OTTAWA — Winnipeg South Centre MP Jim Carr says he’d welcome staying on as a cabinet minister, despite battling a form of blood cancer.
"The prime minister has the big picture; I'm really happy and I feel terrific," Carr told reporters Thursday. "I feel so well-treated, not only by the nurses and the doctors, but by all the goodwill that I'm feeling."
Carr said he’d be open to any role the Prime Minister Justin Trudeau picks for him, based on his background and constituency. The Winnipeg MP has served as minister of natural resources (2015-18) and minister of international trade diversification (2018-19).
The 68-year-old revealed two weeks ago he’d been diagnosed with cancer the day after the Oct. 21 election. That vote ended with the Liberals losing most of their Prairie seats, with Carr the sole remaining cabinet minister from the region.
Carr is undergoing chemotherapy for multiple myeloma, as well as dialysis treatment for related kidney issues.
"I’m just, in my life now, going through a moment where I think it's bringing out that yearning for unity and for civility in politics," Carr said Thursday, heading into the first caucus meeting since the vote.
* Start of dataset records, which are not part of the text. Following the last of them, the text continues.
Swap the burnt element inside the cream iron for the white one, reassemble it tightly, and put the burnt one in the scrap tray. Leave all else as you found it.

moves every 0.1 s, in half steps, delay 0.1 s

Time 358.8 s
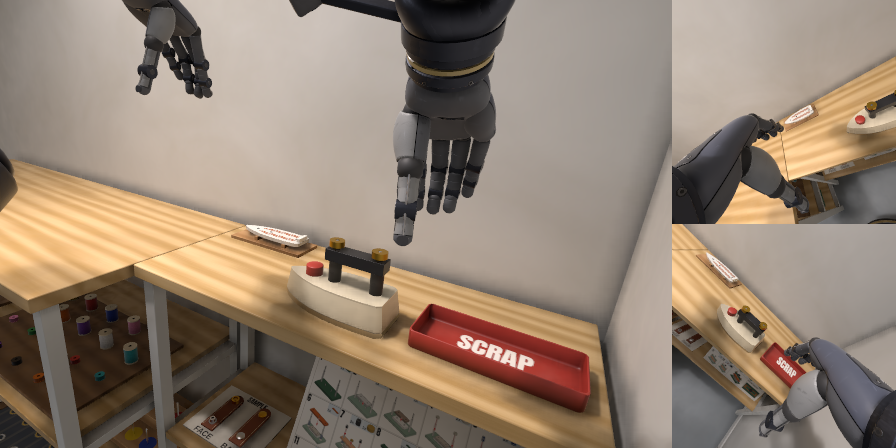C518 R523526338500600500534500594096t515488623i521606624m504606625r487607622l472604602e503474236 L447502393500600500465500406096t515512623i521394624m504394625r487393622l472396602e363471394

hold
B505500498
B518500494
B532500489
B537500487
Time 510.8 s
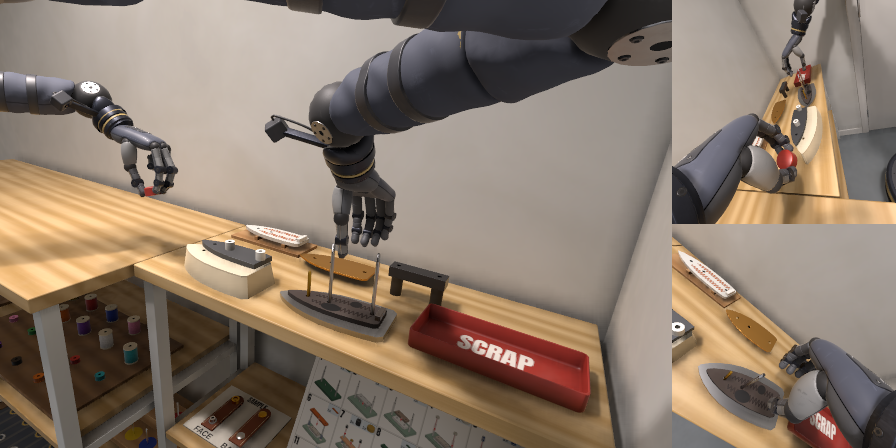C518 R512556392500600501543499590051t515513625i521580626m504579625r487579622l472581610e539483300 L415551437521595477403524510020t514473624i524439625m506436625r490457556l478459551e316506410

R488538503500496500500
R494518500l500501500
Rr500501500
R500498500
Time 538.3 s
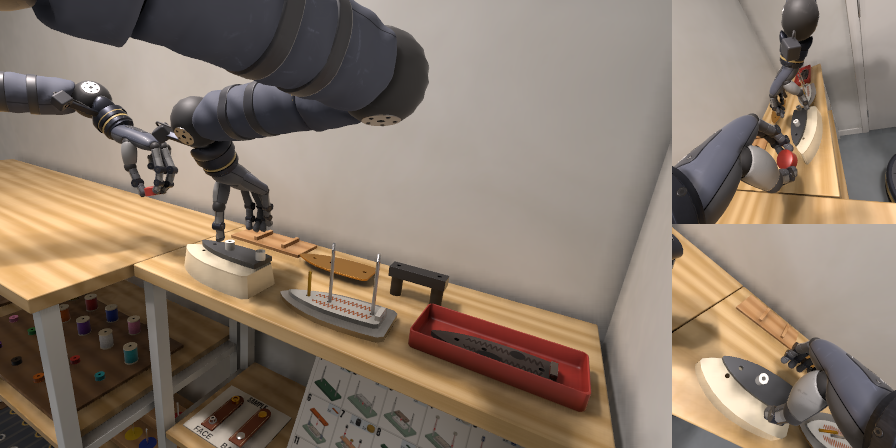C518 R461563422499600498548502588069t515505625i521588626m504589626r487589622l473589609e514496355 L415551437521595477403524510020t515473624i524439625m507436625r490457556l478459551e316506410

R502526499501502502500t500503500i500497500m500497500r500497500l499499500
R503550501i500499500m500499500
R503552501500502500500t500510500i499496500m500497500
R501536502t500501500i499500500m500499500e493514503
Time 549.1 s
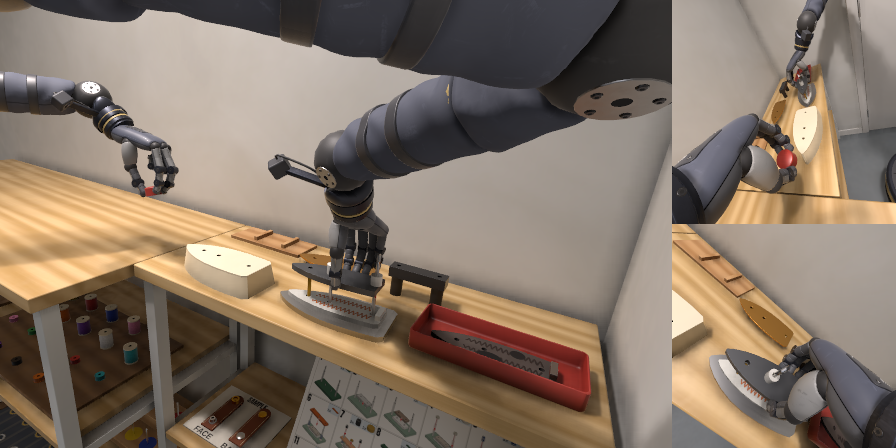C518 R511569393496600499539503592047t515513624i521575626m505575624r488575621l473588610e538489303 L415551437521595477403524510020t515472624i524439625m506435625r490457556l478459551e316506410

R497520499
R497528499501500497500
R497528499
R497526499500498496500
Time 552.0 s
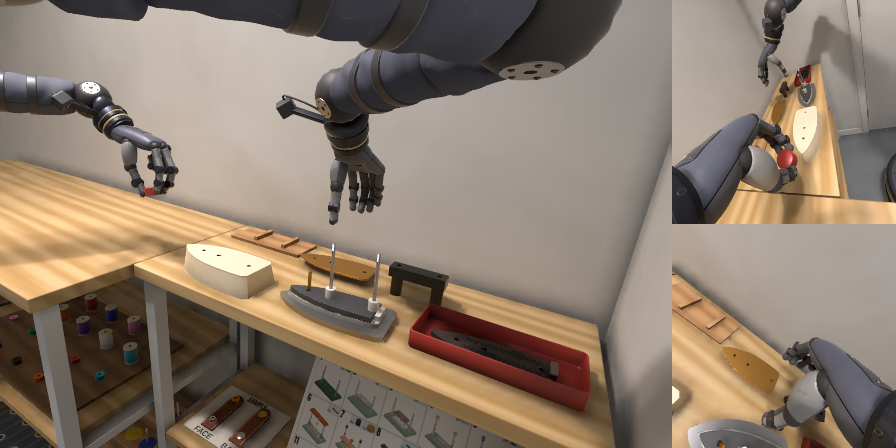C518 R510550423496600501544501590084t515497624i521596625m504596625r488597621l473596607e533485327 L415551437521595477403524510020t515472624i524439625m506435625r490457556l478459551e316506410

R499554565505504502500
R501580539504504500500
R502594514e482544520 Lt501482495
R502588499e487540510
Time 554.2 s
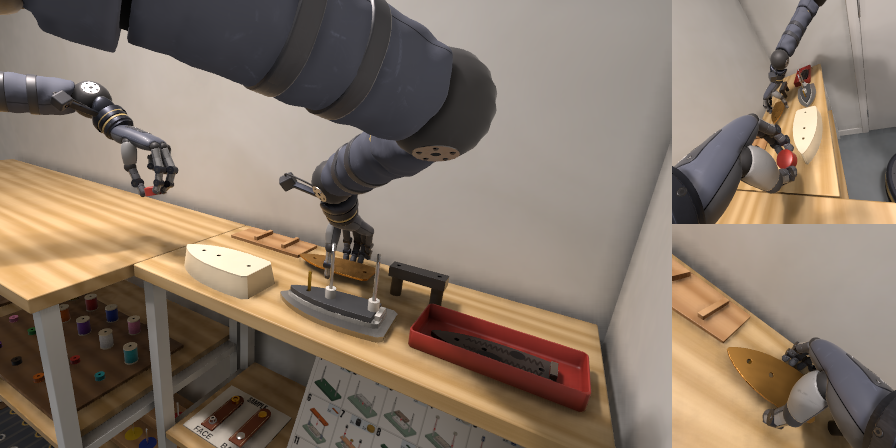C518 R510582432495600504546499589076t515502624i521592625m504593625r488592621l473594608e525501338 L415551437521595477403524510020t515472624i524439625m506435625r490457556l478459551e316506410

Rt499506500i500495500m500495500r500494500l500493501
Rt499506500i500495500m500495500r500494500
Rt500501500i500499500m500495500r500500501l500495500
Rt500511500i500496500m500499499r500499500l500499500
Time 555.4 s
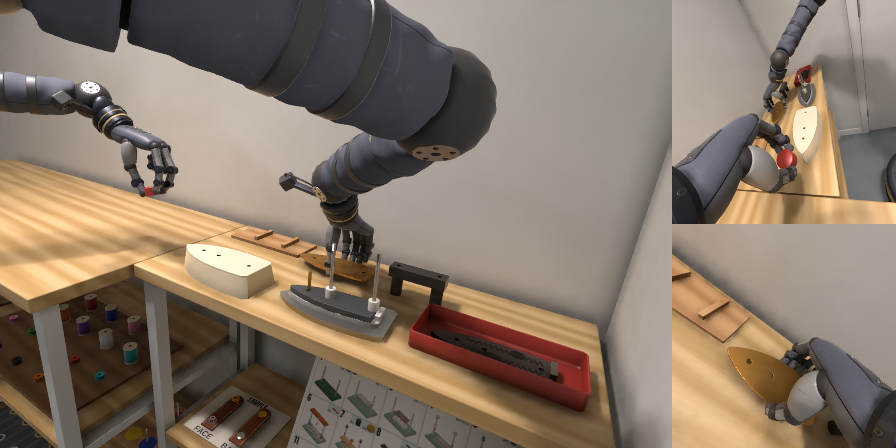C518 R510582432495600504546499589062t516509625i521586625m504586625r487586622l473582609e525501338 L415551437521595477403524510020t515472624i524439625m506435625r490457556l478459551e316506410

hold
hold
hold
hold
"There is a time for a nation to come together, and that time is now."
The Liberals lost three of their seven seats previously held in the Manitoba capital. Winnipeg South MP Terry Duguid, who kept his seat, is seen by some Liberals as a possible pick for Trudeau’s cabinet, if the prime minister adds another local or replaces Carr for the Nov. 20 swearing-in.
Duguid chalked up the party’s Winnipeg loses to anxieties related to the resource sector.
"I think we felt some of the effects of what you saw in Alberta and Saskatchewan," he said. "I just really think we have to address western anxieties; western issues."